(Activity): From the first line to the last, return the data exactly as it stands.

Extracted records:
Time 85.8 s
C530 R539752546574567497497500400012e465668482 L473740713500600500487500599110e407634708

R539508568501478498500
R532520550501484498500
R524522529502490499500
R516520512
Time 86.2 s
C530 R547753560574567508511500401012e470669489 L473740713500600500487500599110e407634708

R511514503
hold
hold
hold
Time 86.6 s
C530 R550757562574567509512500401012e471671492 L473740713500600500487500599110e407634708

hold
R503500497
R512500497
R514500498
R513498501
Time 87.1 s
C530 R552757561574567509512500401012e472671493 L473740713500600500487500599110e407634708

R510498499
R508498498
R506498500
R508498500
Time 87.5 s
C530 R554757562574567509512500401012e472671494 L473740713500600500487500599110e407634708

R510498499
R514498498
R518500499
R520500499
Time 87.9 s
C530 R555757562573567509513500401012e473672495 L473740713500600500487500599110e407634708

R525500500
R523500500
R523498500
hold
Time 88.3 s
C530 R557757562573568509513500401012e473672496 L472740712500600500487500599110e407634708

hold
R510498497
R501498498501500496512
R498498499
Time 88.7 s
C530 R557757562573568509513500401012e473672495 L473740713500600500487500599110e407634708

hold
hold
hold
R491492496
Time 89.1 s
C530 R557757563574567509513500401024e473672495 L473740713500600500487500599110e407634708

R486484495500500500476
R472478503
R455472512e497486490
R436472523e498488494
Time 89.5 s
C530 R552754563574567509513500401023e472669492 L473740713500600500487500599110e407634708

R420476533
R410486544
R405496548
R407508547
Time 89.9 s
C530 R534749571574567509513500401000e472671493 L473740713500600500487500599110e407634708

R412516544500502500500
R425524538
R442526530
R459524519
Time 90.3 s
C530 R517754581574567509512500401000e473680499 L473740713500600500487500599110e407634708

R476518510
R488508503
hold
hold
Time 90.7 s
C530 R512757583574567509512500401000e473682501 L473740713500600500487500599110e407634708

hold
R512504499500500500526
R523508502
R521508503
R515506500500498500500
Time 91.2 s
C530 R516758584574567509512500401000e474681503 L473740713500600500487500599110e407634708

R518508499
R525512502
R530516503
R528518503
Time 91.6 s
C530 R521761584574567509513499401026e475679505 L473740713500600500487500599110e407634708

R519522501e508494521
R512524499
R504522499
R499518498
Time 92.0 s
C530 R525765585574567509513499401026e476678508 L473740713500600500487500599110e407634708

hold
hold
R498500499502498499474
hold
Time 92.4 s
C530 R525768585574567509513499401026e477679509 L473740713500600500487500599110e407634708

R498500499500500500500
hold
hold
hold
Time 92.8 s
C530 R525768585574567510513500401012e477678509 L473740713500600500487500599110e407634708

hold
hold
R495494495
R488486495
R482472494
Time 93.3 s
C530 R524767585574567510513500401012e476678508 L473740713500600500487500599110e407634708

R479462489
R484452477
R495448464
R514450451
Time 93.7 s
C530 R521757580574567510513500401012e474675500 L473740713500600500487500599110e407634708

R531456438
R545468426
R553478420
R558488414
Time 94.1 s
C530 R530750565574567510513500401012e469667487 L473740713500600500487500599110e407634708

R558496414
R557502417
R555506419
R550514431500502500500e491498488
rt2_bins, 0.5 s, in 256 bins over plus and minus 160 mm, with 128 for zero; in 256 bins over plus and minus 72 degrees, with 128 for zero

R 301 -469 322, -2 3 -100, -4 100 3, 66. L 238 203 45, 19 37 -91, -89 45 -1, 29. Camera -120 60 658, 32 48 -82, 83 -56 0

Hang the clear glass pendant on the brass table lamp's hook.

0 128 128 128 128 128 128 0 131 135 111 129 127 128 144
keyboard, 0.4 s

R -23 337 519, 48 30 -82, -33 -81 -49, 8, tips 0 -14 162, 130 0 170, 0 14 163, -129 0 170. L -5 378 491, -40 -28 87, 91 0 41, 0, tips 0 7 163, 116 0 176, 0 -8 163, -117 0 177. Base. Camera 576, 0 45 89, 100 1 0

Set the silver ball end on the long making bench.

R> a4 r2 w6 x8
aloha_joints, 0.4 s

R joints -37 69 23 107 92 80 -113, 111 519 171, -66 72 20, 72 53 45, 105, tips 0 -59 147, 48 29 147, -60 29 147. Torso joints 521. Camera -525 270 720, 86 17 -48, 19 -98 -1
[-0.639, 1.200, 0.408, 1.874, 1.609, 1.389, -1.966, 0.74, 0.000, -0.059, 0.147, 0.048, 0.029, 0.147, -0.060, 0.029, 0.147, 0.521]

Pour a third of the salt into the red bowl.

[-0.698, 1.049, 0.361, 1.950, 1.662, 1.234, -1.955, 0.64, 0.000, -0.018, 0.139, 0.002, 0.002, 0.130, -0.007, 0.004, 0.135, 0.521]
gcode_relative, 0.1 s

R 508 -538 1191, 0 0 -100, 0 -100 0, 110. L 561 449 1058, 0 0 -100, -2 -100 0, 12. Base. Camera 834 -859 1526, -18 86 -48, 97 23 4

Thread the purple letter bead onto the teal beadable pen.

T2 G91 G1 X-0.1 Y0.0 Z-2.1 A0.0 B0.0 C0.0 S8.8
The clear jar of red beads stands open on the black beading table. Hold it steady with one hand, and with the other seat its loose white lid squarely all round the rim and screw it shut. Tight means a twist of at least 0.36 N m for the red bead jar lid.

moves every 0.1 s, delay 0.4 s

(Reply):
Time 85.8 s
C530 R539752546574567497497500400012e465668482 L473740713500600500487500599110e407634708

R539508568501478498500
R532520550501484498500
R524522529502490499500
R516520512
Time 86.2 s
C530 R547753560574567508511500401012e470669489 L473740713500600500487500599110e407634708

R511514503
hold
hold
hold
Time 86.6 s
C530 R550757562574567509512500401012e471671492 L473740713500600500487500599110e407634708

hold
R503500497
R512500497
R514500498
R513498501
Time 87.1 s
C530 R552757561574567509512500401012e472671493 L473740713500600500487500599110e407634708

R510498499
R508498498
R506498500
R508498500
Time 87.5 s
C530 R554757562574567509512500401012e472671494 L473740713500600500487500599110e407634708

R510498499
R514498498
R518500499
R520500499
Time 87.9 s
C530 R555757562573567509513500401012e473672495 L473740713500600500487500599110e407634708

R525500500
R523500500
R523498500
hold
Time 88.3 s
C530 R557757562573568509513500401012e473672496 L472740712500600500487500599110e407634708

hold
R510498497
R501498498501500496512
R498498499
Time 88.7 s
C530 R557757562573568509513500401012e473672495 L473740713500600500487500599110e407634708

hold
hold
hold
R491492496
Time 89.1 s
C530 R557757563574567509513500401024e473672495 L473740713500600500487500599110e407634708

R486484495500500500476
R472478503
R455472512e497486490
R436472523e498488494
Time 89.5 s
C530 R552754563574567509513500401023e472669492 L473740713500600500487500599110e407634708

R420476533
R410486544
R405496548
R407508547
Time 89.9 s
C530 R534749571574567509513500401000e472671493 L473740713500600500487500599110e407634708

R412516544500502500500
R425524538
R442526530
R459524519
Time 90.3 s
C530 R517754581574567509512500401000e473680499 L473740713500600500487500599110e407634708

R476518510
R488508503
hold
hold
Time 90.7 s
C530 R512757583574567509512500401000e473682501 L473740713500600500487500599110e407634708

hold
R512504499500500500526
R523508502
R521508503
R515506500500498500500
Time 91.2 s
C530 R516758584574567509512500401000e474681503 L473740713500600500487500599110e407634708

R518508499
R525512502
R530516503
R528518503
Time 91.6 s
C530 R521761584574567509513499401026e475679505 L473740713500600500487500599110e407634708

R519522501e508494521
R512524499
R504522499
R499518498
Time 92.0 s
C530 R525765585574567509513499401026e476678508 L473740713500600500487500599110e407634708

hold
hold
R498500499502498499474
hold
Time 92.4 s
C530 R525768585574567509513499401026e477679509 L473740713500600500487500599110e407634708

R498500499500500500500
hold
hold
hold
Time 92.8 s
C530 R525768585574567510513500401012e477678509 L473740713500600500487500599110e407634708

hold
hold
R495494495
R488486495
R482472494
Time 93.3 s
C530 R524767585574567510513500401012e476678508 L473740713500600500487500599110e407634708

R479462489
R484452477
R495448464
R514450451
Time 93.7 s
C530 R521757580574567510513500401012e474675500 L473740713500600500487500599110e407634708

R531456438
R545468426
R553478420
R558488414
Time 94.1 s
C530 R530750565574567510513500401012e469667487 L473740713500600500487500599110e407634708

R558496414
R557502417
R555506419
R550514431500502500500e491498488
rt2_bins, 0.5 s, in 256 bins over plus and minus 160 mm, with 128 for zero; in 256 bins over plus and minus 72 degrees, with 128 for zero

R 301 -469 322, -2 3 -100, -4 100 3, 66. L 238 203 45, 19 37 -91, -89 45 -1, 29. Camera -120 60 658, 32 48 -82, 83 -56 0

Hang the clear glass pendant on the brass table lamp's hook.

0 128 128 128 128 128 128 0 131 135 111 129 127 128 144
keyboard, 0.4 s

R -23 337 519, 48 30 -82, -33 -81 -49, 8, tips 0 -14 162, 130 0 170, 0 14 163, -129 0 170. L -5 378 491, -40 -28 87, 91 0 41, 0, tips 0 7 163, 116 0 176, 0 -8 163, -117 0 177. Base. Camera 576, 0 45 89, 100 1 0

Set the silver ball end on the long making bench.

R> a4 r2 w6 x8
aloha_joints, 0.4 s

R joints -37 69 23 107 92 80 -113, 111 519 171, -66 72 20, 72 53 45, 105, tips 0 -59 147, 48 29 147, -60 29 147. Torso joints 521. Camera -525 270 720, 86 17 -48, 19 -98 -1
[-0.639, 1.200, 0.408, 1.874, 1.609, 1.389, -1.966, 0.74, 0.000, -0.059, 0.147, 0.048, 0.029, 0.147, -0.060, 0.029, 0.147, 0.521]

Pour a third of the salt into the red bowl.

[-0.698, 1.049, 0.361, 1.950, 1.662, 1.234, -1.955, 0.64, 0.000, -0.018, 0.139, 0.002, 0.002, 0.130, -0.007, 0.004, 0.135, 0.521]
gcode_relative, 0.1 s

R 508 -538 1191, 0 0 -100, 0 -100 0, 110. L 561 449 1058, 0 0 -100, -2 -100 0, 12. Base. Camera 834 -859 1526, -18 86 -48, 97 23 4

Thread the purple letter bead onto the teal beadable pen.

T2 G91 G1 X-0.1 Y0.0 Z-2.1 A0.0 B0.0 C0.0 S8.8
The clear jar of red beads stands open on the black beading table. Hold it steady with one hand, and with the other seat its loose white lid squarely all round the rim and screw it shut. Tight means a twist of at least 0.36 N m for the red bead jar lid.

moves every 0.1 s, delay 0.4 s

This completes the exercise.